Common stock of Clarence Whitman Co., Inc., of the par value of $2,217,000, was issued 7,500 shares to Frank A. Sayles, 7,500 shares to Clarence Whitman and C. Morton Whitman, 6,300 shares to Edmund S. Twining, 1,800 shares to William F. Adam, 1,500 each to Herbert Smith, Lyman B. Frieze, Jr., and Henry L. Angell, and 1,200 shares each to Charles Twining and Sinclair Richardson; 7,830 shares of common stock were held by the corporation under the agreement of January 13 to be subsequently issued from time to time to certain employees.

The Whitman Textile Company was organized in 1904 and was at all times thereafter engaged in the business of purchasing cotton cloth known as gray goods in the unfinished state, converting them and selling them in the finished state. The partnership of Clarence Whitman Company had always acted as its selling agent on a commission basis.
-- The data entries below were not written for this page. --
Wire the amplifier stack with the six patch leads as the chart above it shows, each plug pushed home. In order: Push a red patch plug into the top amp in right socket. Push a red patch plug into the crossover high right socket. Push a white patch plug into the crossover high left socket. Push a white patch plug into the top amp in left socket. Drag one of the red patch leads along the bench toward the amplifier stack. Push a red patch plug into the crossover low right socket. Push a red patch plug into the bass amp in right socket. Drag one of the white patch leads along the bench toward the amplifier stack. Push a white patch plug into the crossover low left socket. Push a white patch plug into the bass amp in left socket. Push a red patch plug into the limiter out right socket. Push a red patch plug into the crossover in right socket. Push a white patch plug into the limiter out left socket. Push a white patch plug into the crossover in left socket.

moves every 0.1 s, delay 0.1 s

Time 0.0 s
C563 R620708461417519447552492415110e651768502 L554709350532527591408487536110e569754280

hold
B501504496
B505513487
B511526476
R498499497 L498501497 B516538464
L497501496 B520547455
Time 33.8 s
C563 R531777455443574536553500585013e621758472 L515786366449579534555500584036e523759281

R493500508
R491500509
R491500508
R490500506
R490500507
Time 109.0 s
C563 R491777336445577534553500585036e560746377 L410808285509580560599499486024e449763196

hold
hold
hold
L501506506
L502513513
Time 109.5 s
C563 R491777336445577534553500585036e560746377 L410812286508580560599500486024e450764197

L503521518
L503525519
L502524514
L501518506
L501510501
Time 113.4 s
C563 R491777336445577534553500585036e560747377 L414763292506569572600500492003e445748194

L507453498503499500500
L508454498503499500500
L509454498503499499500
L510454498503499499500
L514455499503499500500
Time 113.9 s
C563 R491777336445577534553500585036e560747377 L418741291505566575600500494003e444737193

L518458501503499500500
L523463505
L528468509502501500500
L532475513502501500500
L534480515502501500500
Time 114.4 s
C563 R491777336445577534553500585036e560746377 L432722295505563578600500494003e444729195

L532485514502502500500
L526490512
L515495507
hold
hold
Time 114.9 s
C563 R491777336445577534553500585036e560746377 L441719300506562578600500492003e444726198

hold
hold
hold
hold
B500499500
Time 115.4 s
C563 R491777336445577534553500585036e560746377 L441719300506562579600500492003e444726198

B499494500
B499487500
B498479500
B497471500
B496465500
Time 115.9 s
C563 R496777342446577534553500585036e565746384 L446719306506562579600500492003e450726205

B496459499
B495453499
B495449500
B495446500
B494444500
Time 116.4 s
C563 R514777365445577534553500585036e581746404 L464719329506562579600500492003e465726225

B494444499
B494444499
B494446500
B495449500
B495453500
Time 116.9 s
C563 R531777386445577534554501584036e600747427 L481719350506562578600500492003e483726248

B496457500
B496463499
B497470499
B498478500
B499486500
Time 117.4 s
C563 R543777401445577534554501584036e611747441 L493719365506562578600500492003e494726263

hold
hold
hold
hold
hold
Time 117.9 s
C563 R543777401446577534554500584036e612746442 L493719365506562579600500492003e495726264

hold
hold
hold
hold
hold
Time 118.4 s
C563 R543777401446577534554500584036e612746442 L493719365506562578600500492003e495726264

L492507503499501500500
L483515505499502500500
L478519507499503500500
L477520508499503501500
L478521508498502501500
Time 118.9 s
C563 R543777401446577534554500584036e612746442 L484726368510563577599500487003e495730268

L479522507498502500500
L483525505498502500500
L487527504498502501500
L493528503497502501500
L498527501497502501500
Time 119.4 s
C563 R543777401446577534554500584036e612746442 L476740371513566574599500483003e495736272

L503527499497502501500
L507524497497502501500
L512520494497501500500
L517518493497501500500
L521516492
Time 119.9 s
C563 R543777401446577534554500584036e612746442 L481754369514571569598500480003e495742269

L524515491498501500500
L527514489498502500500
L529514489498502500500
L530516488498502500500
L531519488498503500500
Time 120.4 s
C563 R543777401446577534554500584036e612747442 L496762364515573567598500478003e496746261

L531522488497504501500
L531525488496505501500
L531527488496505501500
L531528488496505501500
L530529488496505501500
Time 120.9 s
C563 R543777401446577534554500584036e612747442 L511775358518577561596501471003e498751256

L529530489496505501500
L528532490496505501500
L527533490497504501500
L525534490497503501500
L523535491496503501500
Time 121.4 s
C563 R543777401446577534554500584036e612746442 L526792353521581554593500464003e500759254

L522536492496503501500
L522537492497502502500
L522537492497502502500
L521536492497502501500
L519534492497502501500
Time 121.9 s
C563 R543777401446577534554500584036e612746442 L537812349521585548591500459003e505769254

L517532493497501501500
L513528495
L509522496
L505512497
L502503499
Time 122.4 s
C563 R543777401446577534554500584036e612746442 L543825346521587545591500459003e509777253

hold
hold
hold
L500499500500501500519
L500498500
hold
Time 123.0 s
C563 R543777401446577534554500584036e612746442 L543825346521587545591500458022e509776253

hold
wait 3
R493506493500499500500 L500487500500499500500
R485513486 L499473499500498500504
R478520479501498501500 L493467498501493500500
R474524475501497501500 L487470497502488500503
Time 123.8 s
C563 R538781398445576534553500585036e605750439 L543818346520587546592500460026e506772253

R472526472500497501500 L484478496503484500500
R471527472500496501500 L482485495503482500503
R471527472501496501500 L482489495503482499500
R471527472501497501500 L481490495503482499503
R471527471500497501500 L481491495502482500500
Sayles acquired all the stock of this corporation upon its organization and continued to own the same until May 24, 1910, when he sold and transferred it to the Anchor Company for $250 a share, or $749,000, together with other securities, all of an aggregate value of $2,259,541.77, in payment for 4,995 shares of the capital stock of the Anchor Company. The Anchor Company owned this stock until it was liquidated March 6, 1912, at which time Sayles reacquired it. He continued to own the stock until the merger of the textile company with Clarence Whitman Co. in April, 1913.

Prior to the organization of Clarence Whitman Co., Inc., the partnership of Clarence Whitman Co. had acted as selling agent for the American Bleached Goods Company, the entire capital stock of which, consisting of 15,000 shares, was owned by Frank A. Sayles. The partnership was also selling agent for the Ponemah Mills. Since 1900 Sayles owned more than a majority of the voting stock of the Ponemah Mills. In 1901 this corporation increased its capital stock and divided it into 15,000 shares of common and 15,000 shares of preferred. Sayles at all times thereafter continued to own more than a majority of the common stock. He also owned 2,000 shares of the preferred stock and held in his name, as trustee, several thousand shares under several trusts. For five years prior to May 31, 1912, about 28 per cent. of the gross sales of Clarence Whitman Co., the partnership, represented sales made for the American Bleached Goods Company and the Ponemah Mills. The new corporation of Clarence Whitman Co., Inc., continued as selling agent for these mills and their business constituted 42 per cent. of the earnings of Clarence Whitman Co., Inc., between 1913 and 1918.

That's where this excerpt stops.